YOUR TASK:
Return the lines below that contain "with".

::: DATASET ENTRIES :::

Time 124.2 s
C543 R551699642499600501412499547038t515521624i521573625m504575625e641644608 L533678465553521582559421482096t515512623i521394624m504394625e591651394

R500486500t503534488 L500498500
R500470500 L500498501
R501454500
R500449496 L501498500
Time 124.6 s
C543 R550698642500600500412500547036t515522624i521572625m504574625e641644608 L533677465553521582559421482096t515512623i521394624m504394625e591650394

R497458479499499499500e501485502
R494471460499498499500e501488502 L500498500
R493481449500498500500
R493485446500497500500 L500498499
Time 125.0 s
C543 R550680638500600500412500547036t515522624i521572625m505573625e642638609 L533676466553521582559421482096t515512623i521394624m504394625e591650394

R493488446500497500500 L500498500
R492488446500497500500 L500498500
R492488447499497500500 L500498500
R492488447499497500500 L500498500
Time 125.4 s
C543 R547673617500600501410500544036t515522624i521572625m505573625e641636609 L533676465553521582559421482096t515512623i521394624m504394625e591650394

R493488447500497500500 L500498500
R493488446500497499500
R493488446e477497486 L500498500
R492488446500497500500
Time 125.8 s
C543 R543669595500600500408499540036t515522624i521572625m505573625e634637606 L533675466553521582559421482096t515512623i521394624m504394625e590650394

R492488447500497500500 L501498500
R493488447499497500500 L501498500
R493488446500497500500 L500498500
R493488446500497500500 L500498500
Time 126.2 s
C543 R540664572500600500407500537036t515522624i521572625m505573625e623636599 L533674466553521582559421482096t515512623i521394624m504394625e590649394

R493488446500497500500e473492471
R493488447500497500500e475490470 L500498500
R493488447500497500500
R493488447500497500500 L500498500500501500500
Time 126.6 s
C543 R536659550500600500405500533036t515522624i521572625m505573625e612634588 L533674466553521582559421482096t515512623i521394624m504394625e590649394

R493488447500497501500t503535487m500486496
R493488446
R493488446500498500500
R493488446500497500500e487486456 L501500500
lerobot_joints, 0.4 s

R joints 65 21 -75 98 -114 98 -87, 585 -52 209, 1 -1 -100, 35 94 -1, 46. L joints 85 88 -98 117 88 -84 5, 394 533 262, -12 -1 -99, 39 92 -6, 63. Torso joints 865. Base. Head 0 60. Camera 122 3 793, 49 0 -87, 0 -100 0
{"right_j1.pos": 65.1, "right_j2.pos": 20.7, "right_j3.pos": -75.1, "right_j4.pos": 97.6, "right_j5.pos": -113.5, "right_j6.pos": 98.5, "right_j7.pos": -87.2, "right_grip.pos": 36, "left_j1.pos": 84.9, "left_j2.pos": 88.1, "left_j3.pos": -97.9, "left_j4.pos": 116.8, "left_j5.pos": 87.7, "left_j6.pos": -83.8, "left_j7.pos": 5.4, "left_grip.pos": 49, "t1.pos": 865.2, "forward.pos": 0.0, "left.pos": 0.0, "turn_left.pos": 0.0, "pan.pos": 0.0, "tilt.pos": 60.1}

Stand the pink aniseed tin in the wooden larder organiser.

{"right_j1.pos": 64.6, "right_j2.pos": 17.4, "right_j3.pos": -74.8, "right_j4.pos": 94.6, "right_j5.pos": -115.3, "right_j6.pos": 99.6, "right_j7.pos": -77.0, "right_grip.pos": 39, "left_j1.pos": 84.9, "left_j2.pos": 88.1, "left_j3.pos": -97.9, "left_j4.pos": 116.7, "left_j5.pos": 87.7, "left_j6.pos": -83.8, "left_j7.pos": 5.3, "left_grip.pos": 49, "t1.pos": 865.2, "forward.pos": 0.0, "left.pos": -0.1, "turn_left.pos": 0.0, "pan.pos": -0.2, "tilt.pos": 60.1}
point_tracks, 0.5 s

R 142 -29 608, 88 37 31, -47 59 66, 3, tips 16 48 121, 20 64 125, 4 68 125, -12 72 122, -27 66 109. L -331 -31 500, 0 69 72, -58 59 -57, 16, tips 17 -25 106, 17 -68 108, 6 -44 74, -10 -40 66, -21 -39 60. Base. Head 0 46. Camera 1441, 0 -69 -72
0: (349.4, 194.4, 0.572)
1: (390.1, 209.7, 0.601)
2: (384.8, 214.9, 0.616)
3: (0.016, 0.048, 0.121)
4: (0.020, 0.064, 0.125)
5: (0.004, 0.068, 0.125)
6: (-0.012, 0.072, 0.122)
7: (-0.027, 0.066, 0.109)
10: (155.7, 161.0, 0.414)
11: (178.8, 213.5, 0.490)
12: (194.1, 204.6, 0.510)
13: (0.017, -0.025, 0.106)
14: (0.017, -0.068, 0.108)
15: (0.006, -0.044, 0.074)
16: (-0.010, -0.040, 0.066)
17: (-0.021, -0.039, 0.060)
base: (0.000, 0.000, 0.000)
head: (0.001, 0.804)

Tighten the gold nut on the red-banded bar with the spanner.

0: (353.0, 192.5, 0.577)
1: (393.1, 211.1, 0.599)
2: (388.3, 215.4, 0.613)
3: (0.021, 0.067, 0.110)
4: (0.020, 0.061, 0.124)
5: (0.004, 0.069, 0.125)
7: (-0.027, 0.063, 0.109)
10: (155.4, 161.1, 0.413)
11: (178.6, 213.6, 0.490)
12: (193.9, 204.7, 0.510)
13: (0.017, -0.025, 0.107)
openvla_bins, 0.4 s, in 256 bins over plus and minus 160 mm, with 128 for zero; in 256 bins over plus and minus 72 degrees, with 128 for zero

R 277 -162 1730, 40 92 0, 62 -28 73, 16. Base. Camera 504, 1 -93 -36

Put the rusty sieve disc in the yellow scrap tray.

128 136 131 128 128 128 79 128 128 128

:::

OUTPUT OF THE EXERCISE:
Tighten the gold nut on the red-banded bar with the spanner.
openvla_bins, 0.4 s, in 256 bins over plus and minus 160 mm, with 128 for zero; in 256 bins over plus and minus 72 degrees, with 128 for zero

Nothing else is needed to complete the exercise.